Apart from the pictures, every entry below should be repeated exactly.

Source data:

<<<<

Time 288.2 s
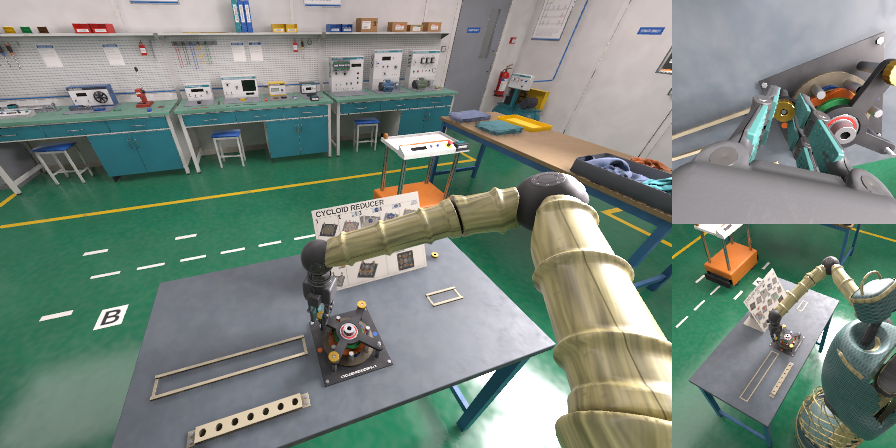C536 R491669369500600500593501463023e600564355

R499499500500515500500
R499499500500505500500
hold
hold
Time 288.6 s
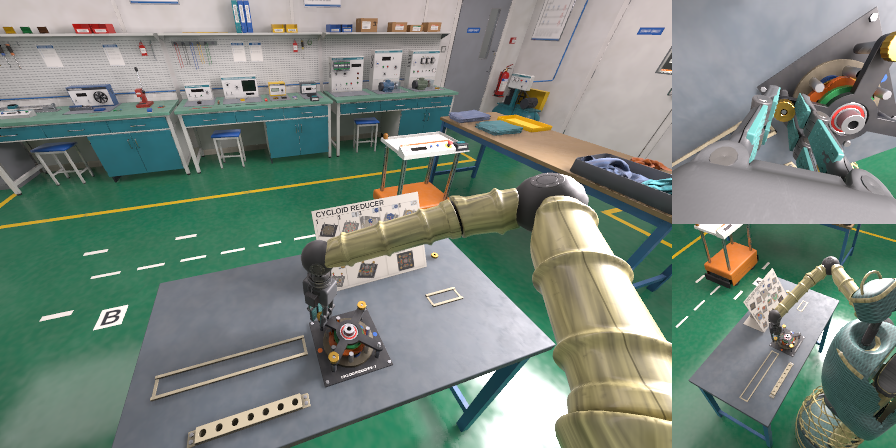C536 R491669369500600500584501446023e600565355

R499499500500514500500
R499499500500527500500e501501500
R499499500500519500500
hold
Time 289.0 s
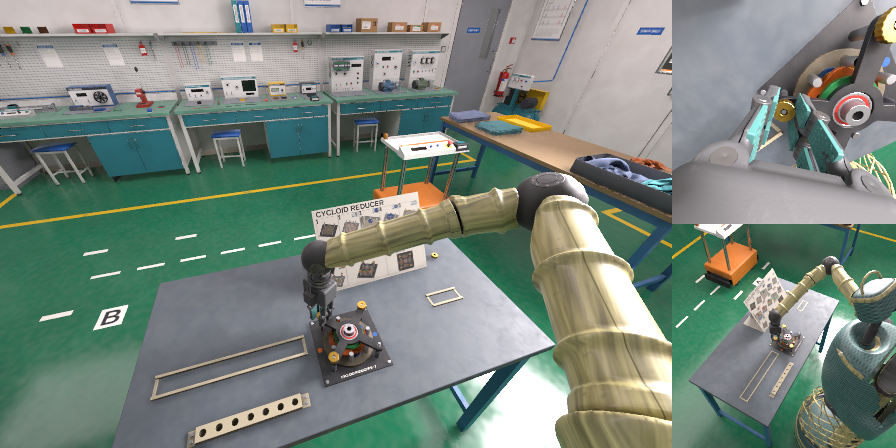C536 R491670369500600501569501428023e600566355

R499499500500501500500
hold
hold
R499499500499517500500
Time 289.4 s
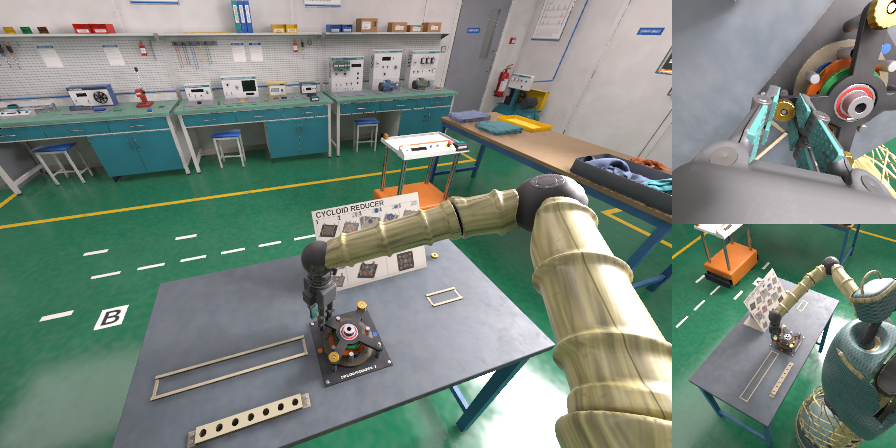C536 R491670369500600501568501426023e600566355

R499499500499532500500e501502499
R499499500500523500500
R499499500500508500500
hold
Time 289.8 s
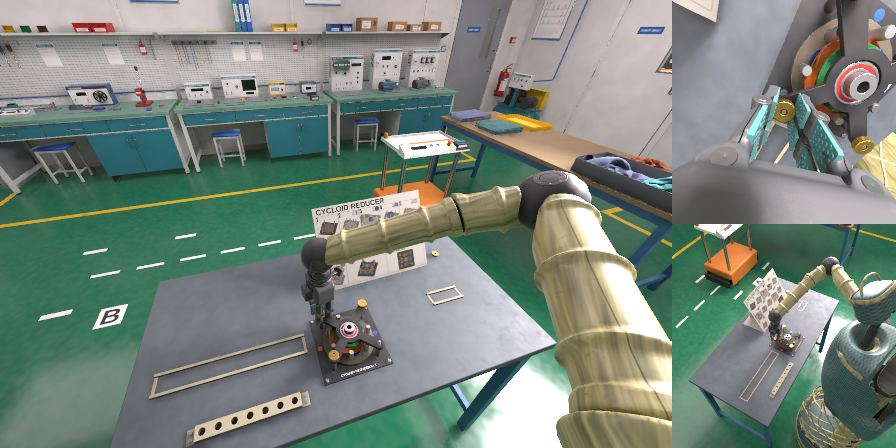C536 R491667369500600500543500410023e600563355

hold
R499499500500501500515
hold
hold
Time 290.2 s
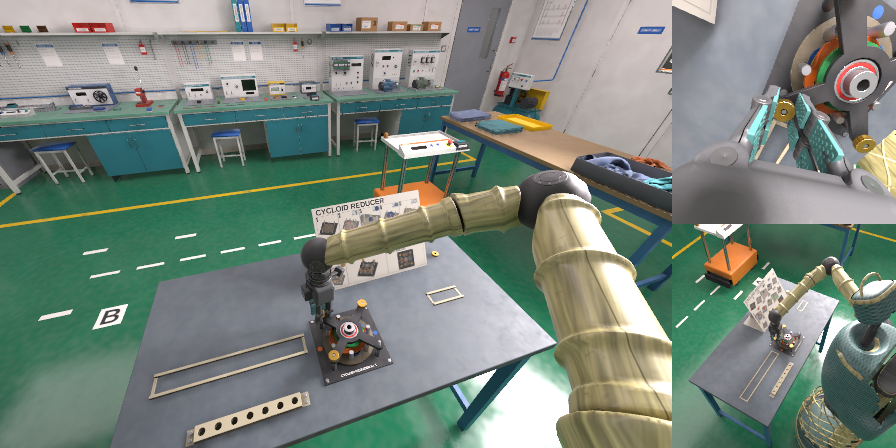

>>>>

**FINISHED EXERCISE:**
Time 288.2 s
C536 R491669369500600500593501463023e600564355

R499499500500515500500
R499499500500505500500
hold
hold
Time 288.6 s
C536 R491669369500600500584501446023e600565355

R499499500500514500500
R499499500500527500500e501501500
R499499500500519500500
hold
Time 289.0 s
C536 R491670369500600501569501428023e600566355

R499499500500501500500
hold
hold
R499499500499517500500
Time 289.4 s
C536 R491670369500600501568501426023e600566355

R499499500499532500500e501502499
R499499500500523500500
R499499500500508500500
hold
Time 289.8 s
C536 R491667369500600500543500410023e600563355

hold
R499499500500501500515
hold
hold
Time 290.2 s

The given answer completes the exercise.